Jenkins is fully up and running at "Feb 22, 2017 6:26:26 PM".

Then after 6:26:26,
for every whole minute (6:27:00, 6:28:00, 6:29:00, etc),
it's calling getACL(), regenerate roleMap (RoleMap.newMatchingRoleMap(), etc.
I have separate those log out into separate log files as "jenkins-startup-repeat01-0627.log"

Right now I'm using a test server to collect logs.
Hence, I have only minimal amount of jobs items:
Folder@775f8b29[Build_Steps] contains 3 freestyle jobs:
FreeStyleProject@251a4167[Build_Steps/Chroot_Build]
FreeStyleProject@40694780[Build_Steps/Post_Build]
FreeStyleProject@54a632cd[Build_Steps/Transfer_Artifacts]

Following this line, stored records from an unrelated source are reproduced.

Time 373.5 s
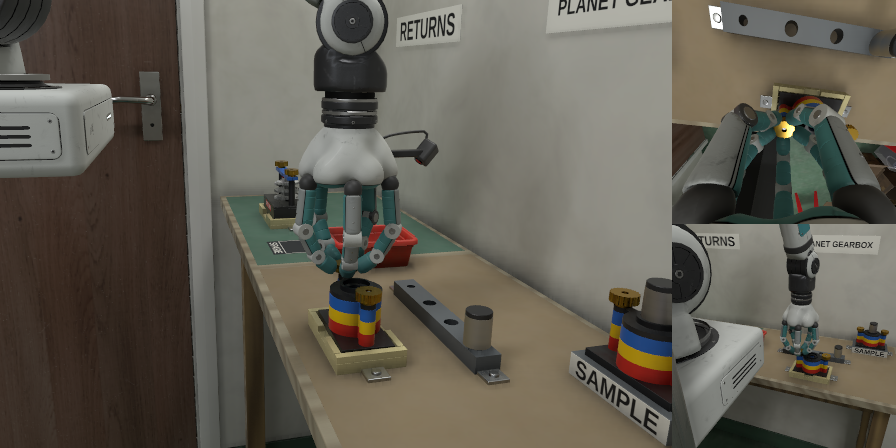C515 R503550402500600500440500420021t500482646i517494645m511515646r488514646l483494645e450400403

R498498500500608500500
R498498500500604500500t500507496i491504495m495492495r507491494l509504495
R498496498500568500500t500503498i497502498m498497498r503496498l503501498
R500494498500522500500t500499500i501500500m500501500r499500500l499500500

Folder@bbc939b[Projects] contains:

Folder@13d4d234[Projects/AC]
MatrixMultiBranchProject@78bace4f[Projects/AC/br_4-1]
MatrixProject@39f19408[Projects/AC/br_4-1/br_4-1_offline_otp]
MatrixProject@308cb740[Projects/AC/br_4-1/br_4-1_oracle]
MatrixMultiBranchProject@3dc34516[Projects/AC/br_4-2]
MatrixProject@d4632cf[Projects/AC/br_4-2/br_4-2_chained_auth]
MatrixProject@201a8451[Projects/AC/br_4-2/br_4-2_cli]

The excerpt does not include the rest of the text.